Kemudian saya mengalami masalah di tempat kerja yang membuat saya harus berhubungan dengan rekan kerja di Amerika Serikat untuk menyelesaikannya. Saya langsung bereaksi, “Masalah lain.” Saya mulai menjadi tidak sabar. Tetapi, saya tiba-tiba melihat bahwa keterikatan ini adalah karena ketakutan akan masalah. Saya berkata bahwa masalah ini adalah hal baik. Bagaimana saya bisa meningkat jika segala sesuatu berjalan lancar? Saya bersikap tenang dan mengikuti prosedur. Ternyata ini adalah pekerjaan mudah. Apa yang mengendalikan hati kita dan membuat kita tidak nyaman adalah keterikatan.
Kemudian datanglah ketidaknyamanan fisik. Saya mulai mengalami flu, sebuah gejala alergi. Saya berpikir, “saya telah berusaha begitu keras untuk mengultivasikan diri saya. Mengapa sekarang saya mengalami ketidaknyamanan fisik?” Langsung saya menyadari konsep pikiran saya dalam melihat ketidaknyamanan fisik sebagai hal buruk.
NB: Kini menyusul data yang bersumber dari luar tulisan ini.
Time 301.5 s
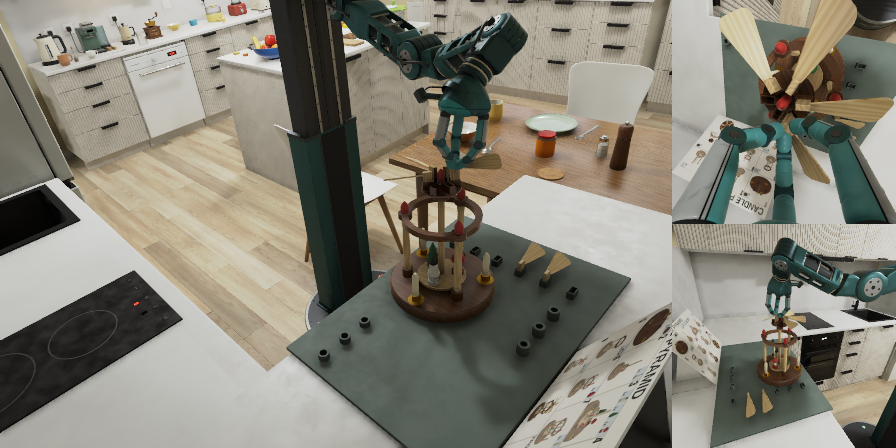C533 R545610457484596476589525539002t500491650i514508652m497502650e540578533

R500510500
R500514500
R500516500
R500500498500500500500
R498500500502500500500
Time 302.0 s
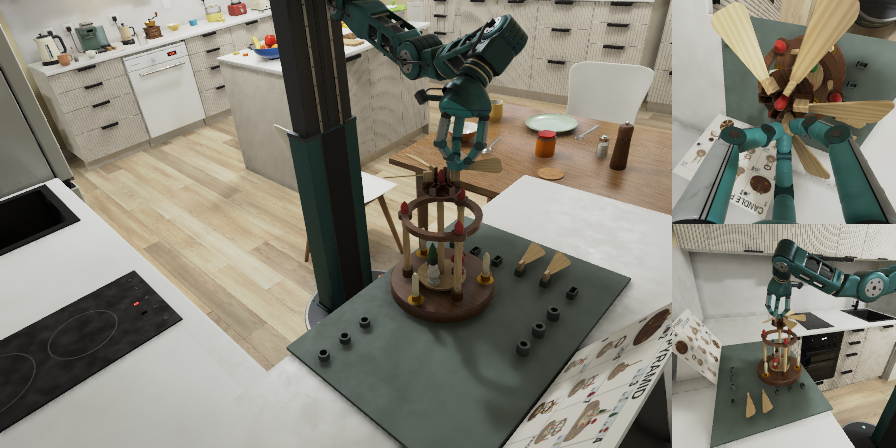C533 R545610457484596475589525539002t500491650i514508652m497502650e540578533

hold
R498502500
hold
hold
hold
Saya berkata kepada diri sendiri, “Jangan berpikir terlalu banyak tentangnya. Semua yang terjadi ada alasannya dan mereka semua adalah hal baik.” Dengan pikiran yang sudah diperbaiki, gejala alergi saya menghilang.
Guru berkata,
“Oleh karena penderitaan akan membuat manusia merasa pedih, sehingga manusia dengan sadar maupun tanpa sadar akan melawan penderitaan dan kesusahan, tujuannya adalah ingin hidupnya lebih bahagia, maka di dalam mengejar kebahagiaan, manusia akan terbentuk sesuatu yang membuat dirinya bagaimana supaya tidak terluka, bagaimana untuk hidup nyaman, bagaimana baru dapat menonjol, sukses dan terkenal di tengah masyarakat, bagaimana untuk dapat memperoleh lebih banyak, bagaimana menjadi orang kuat dan sebagainya. Untuk hal-hal demikian, bersamaan dengan perolehan pengalaman-pengalaman tersebut, maka terbentuklah konsep kehidupan manusia, di tengah realitas, pengalaman-pengalaman juga membuat konsep menjadi keras membatu” (“Semakin Menjelang Terakhir Semakin Gigih Maju,” Petunjuk Penting Untuk Gigih Maju III)
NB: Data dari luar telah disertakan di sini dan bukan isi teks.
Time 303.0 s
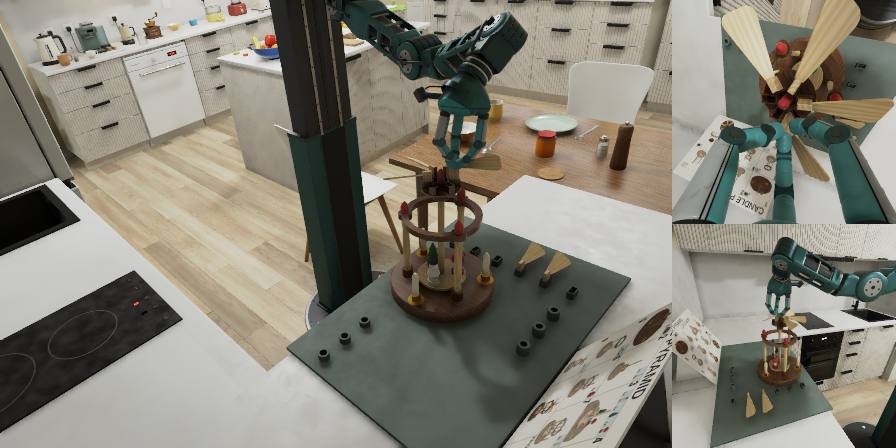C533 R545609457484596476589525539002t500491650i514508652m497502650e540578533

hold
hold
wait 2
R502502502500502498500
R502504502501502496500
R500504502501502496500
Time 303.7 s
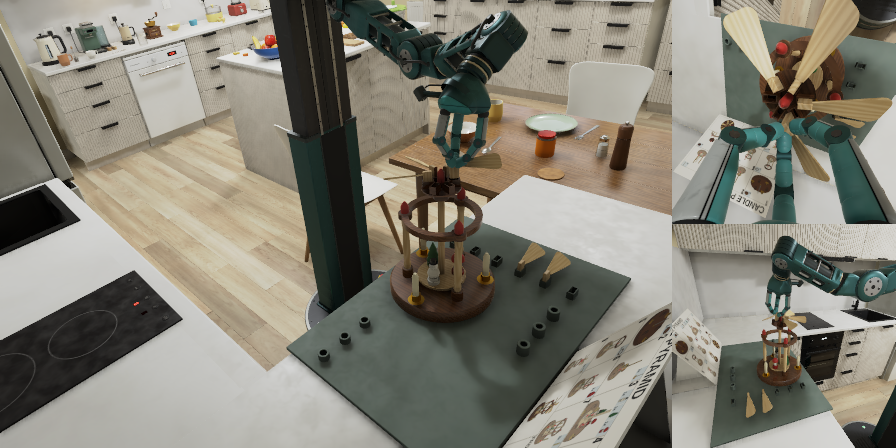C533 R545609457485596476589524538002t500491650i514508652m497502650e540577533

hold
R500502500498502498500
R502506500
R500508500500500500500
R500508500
Saya mengerti bahwa sebagai manusia, kita akan secara natural tidak ingin menghadapi penderitaan. Tetapi, sebagai praktisi, kita seharusnya menempatkan diri kita pada standar yang lebih tinggi dan bekerja keras untuk menghilangkan semua konsep pikiran manusia yang telah terbentuk selama bertahun-tahun. Tanpa mengamati dan mengubah konsep-konsep pikiran ini, dalam kejadian-kejadian kecil seperti yang disebutkan di atas, saya tidak akan menyadarinya, apalagi menyingkirkannya.
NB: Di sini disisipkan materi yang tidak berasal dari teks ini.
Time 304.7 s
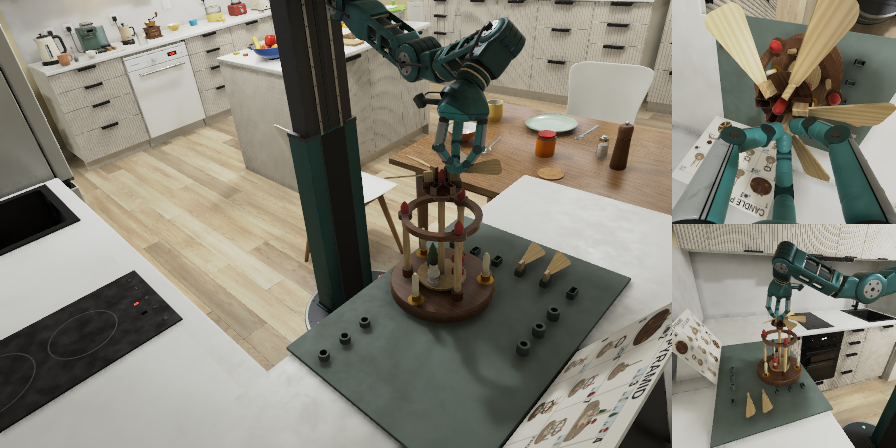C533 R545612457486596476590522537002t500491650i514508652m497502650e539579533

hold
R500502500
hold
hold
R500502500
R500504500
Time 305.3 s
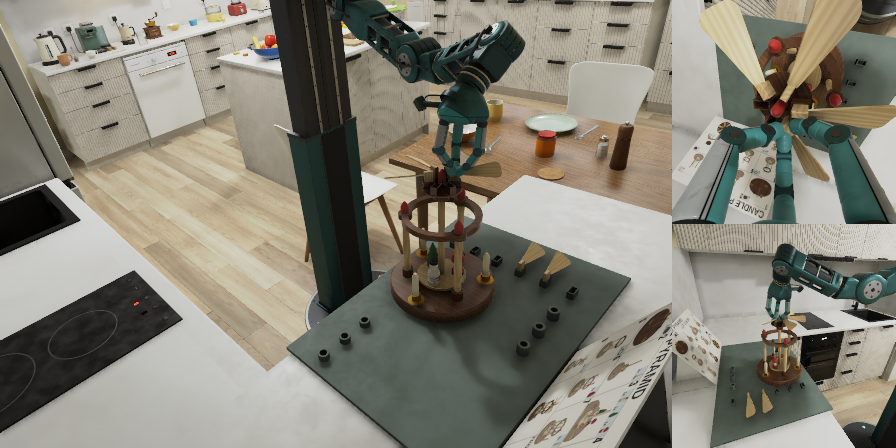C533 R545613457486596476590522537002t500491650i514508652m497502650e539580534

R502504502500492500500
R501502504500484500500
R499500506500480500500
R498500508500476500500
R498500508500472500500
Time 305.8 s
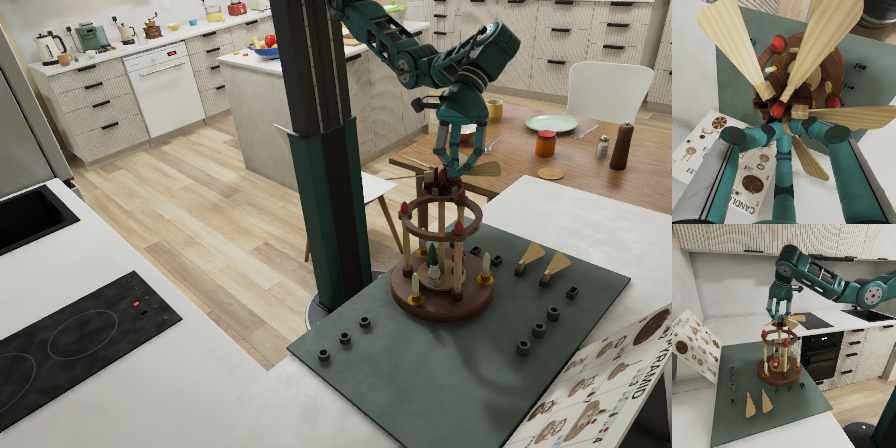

Sebagai praktisi sejati, kita seharusnya terus-menerusmenyingkirkan konsep-konsep pikiran manusia dan memperlakukan ketidaknyamanan sebagai hal baik dari hati kita yang paling dalam. Hanya dengan cara ini, baru kita bisa menghadapi penderitaan dengan senyuman dan semangat yang baik.
Ini adalah pemahaman pribadi saya. Silakan tunjukkan jika ada sesuatu yang tidak sesuai.